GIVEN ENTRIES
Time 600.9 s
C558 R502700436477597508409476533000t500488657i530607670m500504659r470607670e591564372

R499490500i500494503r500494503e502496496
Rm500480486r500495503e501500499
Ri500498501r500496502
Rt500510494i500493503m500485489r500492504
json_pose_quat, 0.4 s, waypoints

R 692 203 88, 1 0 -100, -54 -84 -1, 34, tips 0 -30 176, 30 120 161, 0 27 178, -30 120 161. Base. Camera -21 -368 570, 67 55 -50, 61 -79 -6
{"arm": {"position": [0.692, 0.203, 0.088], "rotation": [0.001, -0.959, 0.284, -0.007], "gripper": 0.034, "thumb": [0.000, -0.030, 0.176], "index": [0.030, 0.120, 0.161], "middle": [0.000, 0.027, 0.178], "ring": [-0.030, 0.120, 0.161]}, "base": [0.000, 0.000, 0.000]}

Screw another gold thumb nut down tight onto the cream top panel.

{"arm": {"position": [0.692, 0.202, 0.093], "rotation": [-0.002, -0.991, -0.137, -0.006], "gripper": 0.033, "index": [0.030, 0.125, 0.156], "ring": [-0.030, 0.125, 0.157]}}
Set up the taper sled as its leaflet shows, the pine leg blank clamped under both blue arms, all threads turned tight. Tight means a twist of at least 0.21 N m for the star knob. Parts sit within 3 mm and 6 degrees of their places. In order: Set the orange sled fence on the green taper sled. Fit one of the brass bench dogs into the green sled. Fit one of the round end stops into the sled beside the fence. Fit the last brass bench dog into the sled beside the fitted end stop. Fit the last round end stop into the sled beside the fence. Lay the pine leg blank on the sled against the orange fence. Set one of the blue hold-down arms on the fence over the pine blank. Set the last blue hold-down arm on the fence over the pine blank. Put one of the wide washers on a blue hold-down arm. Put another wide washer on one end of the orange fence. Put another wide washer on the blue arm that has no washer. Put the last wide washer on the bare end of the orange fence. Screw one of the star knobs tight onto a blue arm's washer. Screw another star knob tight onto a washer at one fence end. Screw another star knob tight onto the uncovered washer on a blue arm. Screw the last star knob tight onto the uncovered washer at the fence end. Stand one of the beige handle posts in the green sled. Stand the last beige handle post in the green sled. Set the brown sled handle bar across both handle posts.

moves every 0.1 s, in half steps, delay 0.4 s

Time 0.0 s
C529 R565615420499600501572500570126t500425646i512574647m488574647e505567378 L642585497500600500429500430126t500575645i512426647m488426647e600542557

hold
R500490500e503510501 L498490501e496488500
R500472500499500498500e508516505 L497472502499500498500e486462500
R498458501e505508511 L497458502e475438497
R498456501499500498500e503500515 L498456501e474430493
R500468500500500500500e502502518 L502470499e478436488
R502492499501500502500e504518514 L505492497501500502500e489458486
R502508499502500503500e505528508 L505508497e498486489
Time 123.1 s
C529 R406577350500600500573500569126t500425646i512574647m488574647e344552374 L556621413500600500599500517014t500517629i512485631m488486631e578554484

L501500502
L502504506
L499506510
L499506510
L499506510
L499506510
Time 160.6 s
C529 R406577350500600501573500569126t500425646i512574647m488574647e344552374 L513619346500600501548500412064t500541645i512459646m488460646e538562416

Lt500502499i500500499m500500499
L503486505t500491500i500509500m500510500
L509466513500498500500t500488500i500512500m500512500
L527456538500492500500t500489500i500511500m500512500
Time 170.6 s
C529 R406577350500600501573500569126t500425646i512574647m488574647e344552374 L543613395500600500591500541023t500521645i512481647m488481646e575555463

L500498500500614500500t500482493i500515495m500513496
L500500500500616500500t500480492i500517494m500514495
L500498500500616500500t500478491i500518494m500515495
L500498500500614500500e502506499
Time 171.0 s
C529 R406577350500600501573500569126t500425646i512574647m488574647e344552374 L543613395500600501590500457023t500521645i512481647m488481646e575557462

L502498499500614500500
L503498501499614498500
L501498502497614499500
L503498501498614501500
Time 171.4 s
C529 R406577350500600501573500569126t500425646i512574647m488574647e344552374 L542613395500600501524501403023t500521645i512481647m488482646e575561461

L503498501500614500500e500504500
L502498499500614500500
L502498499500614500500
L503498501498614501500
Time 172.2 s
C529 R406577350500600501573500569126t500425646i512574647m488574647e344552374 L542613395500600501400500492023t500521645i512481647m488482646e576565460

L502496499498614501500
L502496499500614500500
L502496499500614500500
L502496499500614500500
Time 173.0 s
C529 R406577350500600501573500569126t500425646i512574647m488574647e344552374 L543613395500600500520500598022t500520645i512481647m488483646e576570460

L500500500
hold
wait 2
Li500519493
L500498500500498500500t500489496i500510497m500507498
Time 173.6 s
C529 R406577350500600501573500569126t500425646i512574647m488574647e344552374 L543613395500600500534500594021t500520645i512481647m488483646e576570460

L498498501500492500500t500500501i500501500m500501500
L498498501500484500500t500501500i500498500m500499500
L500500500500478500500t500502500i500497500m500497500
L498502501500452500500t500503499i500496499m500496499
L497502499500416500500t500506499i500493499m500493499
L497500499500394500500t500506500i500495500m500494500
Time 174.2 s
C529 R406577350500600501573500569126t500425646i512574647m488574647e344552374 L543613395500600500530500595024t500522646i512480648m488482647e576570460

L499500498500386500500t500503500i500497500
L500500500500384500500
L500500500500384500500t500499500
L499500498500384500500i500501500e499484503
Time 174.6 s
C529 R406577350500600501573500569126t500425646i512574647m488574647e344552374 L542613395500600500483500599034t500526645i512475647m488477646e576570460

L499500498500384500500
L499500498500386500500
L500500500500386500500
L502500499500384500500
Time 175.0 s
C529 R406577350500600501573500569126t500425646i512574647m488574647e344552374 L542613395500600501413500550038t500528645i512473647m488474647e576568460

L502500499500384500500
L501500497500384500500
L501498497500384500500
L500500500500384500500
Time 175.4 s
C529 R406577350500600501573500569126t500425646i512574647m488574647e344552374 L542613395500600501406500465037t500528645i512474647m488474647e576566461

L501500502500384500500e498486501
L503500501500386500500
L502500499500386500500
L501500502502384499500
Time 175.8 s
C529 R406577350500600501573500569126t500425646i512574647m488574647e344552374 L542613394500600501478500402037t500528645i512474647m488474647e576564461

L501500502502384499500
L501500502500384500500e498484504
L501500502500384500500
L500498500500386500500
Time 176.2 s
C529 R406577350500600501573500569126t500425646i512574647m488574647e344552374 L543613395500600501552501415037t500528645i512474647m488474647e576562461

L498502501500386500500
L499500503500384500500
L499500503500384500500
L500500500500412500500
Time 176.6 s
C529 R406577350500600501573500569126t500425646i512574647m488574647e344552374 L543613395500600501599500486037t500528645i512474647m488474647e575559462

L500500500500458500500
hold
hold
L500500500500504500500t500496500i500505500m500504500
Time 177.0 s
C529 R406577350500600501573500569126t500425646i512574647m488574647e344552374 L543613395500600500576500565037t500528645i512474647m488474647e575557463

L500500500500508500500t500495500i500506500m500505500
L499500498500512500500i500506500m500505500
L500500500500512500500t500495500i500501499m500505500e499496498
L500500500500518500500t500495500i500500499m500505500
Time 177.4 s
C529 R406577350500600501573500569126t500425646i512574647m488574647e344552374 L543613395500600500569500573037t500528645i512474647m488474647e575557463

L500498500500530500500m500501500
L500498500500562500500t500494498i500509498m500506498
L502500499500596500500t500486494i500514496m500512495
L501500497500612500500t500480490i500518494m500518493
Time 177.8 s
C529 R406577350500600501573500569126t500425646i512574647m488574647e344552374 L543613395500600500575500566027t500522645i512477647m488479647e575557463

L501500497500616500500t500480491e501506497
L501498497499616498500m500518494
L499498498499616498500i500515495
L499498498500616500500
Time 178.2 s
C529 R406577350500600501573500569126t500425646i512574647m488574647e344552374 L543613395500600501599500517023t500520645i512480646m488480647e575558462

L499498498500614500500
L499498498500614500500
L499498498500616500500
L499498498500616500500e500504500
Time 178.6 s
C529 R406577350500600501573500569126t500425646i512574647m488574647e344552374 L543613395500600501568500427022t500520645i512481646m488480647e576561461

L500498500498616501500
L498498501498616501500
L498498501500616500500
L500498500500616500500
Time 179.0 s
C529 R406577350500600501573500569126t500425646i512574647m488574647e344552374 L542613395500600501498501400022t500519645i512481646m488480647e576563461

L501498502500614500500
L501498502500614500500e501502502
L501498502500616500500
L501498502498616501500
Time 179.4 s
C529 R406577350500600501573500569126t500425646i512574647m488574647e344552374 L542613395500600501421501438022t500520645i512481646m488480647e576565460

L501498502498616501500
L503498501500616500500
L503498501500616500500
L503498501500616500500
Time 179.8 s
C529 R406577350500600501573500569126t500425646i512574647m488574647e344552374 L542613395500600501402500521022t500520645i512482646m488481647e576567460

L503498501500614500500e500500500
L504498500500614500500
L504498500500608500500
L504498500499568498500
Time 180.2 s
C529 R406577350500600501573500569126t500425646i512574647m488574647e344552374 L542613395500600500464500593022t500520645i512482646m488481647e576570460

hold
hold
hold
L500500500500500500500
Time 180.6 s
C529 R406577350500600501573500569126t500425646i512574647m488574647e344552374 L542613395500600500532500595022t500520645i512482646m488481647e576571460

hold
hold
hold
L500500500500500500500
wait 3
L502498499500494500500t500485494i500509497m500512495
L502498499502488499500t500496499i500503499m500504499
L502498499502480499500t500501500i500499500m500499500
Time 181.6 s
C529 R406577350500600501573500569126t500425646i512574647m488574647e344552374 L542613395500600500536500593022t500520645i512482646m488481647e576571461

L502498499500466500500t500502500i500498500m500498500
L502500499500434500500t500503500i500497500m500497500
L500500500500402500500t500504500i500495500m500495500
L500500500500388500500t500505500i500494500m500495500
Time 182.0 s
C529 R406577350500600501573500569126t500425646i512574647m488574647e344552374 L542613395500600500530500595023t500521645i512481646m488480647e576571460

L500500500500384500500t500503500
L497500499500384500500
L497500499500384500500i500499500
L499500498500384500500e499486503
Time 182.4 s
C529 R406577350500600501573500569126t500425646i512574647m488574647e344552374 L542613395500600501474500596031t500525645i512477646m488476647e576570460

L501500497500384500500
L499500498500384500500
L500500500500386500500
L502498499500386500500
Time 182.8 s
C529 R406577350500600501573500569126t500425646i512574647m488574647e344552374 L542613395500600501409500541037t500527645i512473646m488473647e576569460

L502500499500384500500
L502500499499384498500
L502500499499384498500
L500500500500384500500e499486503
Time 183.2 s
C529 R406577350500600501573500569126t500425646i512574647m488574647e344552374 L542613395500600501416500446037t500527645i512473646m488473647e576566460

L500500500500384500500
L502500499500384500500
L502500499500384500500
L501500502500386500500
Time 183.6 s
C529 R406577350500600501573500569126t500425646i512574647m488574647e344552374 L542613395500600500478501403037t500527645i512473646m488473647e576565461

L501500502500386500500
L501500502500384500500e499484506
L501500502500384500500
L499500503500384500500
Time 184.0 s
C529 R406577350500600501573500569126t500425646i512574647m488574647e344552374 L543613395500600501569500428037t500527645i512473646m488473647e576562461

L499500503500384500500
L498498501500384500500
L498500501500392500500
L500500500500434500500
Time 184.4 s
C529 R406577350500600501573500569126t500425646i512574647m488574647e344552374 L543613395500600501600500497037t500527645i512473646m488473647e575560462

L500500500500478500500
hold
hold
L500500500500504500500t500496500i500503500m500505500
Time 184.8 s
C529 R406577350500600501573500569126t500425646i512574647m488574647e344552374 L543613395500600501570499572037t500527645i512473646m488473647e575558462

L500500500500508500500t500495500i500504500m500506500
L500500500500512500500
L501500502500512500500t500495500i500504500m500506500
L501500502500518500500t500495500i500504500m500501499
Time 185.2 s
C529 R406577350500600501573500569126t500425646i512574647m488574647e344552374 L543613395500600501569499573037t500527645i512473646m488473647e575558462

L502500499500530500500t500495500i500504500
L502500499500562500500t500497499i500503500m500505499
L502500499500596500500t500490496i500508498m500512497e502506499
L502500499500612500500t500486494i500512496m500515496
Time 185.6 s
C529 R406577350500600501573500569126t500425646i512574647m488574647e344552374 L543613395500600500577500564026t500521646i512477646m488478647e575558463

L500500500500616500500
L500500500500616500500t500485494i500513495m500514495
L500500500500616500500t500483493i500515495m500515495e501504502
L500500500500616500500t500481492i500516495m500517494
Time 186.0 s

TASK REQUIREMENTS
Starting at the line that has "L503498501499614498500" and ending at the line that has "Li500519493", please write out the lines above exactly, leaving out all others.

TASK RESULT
L503498501499614498500
L501498502497614499500
L503498501498614501500
Time 171.4 s
C529 R406577350500600501573500569126t500425646i512574647m488574647e344552374 L542613395500600501524501403023t500521645i512481647m488482646e575561461

L503498501500614500500e500504500
L502498499500614500500
L502498499500614500500
L503498501498614501500
Time 172.2 s
C529 R406577350500600501573500569126t500425646i512574647m488574647e344552374 L542613395500600501400500492023t500521645i512481647m488482646e576565460

L502496499498614501500
L502496499500614500500
L502496499500614500500
L502496499500614500500
Time 173.0 s
C529 R406577350500600501573500569126t500425646i512574647m488574647e344552374 L543613395500600500520500598022t500520645i512481647m488483646e576570460

L500500500
hold
wait 2
Li500519493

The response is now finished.